Broadband Seismic Reprocessing for Improved Imaging, a Case Study, Mediterranean Sea, Offshore Egypt

The Eastern Mediterranean has become a key hydrocarbon province, requiring high-fidelity seismic imaging for accurate structural interpretation. This study reprocessed thirteen legacy surveys (∼35,000 km²) into a unified regional broadband dataset. The input comprised multi-sensor and hydrophone-only streamer acquisitions with varying offsets, azimuths, and source configurations. A consistent processing sequence was applied to mitigate acquisition variability and enhance bandwidth, resolution, and signal-to-noise ratio.
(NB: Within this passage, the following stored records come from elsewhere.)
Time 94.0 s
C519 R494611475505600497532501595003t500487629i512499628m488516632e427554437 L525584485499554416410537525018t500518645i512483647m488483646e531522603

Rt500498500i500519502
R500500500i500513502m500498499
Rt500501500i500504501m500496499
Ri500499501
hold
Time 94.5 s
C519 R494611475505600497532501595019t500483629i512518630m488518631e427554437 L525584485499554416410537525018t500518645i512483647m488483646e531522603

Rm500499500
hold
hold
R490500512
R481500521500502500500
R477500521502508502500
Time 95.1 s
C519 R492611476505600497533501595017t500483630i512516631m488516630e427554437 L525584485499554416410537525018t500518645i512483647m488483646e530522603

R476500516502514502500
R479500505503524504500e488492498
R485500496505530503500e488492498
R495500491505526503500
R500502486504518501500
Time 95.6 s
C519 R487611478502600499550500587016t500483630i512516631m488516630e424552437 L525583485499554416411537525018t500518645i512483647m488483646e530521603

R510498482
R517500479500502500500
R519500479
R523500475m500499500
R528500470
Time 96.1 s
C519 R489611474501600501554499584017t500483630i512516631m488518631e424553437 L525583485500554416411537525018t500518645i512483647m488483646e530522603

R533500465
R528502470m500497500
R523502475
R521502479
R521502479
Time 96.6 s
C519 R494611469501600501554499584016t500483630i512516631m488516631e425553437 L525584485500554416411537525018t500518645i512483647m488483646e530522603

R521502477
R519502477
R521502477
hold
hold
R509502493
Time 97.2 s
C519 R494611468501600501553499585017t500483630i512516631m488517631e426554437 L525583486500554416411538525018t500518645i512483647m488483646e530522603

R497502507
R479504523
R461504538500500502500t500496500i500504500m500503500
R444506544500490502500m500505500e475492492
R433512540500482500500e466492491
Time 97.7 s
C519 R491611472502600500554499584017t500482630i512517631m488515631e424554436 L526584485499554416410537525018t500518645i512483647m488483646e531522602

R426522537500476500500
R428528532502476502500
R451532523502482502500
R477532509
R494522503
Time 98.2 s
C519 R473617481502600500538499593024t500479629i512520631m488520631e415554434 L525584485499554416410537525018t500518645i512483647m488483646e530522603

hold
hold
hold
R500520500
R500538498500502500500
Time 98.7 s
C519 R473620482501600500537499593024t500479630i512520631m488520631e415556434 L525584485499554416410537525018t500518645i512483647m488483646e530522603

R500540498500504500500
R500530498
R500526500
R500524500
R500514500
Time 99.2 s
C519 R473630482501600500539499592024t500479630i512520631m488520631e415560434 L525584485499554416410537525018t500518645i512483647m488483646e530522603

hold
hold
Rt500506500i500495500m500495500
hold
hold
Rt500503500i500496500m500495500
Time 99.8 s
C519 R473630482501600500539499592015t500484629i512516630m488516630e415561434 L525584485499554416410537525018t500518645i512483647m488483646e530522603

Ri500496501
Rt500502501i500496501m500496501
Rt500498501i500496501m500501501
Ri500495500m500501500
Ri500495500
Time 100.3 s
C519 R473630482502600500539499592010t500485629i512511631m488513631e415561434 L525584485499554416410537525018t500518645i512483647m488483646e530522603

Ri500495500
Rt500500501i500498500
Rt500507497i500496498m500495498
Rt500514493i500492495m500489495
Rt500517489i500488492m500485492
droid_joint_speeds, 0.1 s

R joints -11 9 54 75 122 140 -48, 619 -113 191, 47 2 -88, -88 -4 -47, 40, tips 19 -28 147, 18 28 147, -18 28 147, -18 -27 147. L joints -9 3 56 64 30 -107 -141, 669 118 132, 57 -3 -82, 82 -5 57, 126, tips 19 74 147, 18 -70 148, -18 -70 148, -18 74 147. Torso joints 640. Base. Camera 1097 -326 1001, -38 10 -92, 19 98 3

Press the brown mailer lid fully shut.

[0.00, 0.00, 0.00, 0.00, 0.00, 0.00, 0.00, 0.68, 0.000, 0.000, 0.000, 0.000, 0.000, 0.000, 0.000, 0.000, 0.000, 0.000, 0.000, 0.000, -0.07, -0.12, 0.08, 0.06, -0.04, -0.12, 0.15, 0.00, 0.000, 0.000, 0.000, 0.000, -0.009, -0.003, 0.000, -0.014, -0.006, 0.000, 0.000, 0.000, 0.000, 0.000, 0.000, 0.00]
Preprocessing included noise attenuation, designature, and adaptive deghosting to recover low frequencies and stabilize the wavelet for AVO analysis. Multiples were addressed using a hybrid approach combining wavefield extrapolation and 3D full-azimuth SRME with large modeling apertures and adaptive subtraction to handle complex salt and seafloor topography. Data matching and regularization ensured offset continuity and azimuthal coverage prior to migration.

Velocity model building employed a depth-sequential strategy integrating FWI, CIP tomography, and iterative salt interpretation with flooding. This approach improved top-of-salt definition and pre-salt imaging consistency. Final Kirchhoff PSDM volumes exhibit significant uplift in sub-salt illumination, structural continuity, and amplitude fidelity compared to legacy products, demonstrating the value of modern broadband depth imaging for regional-scale interpretation and prospect evaluation.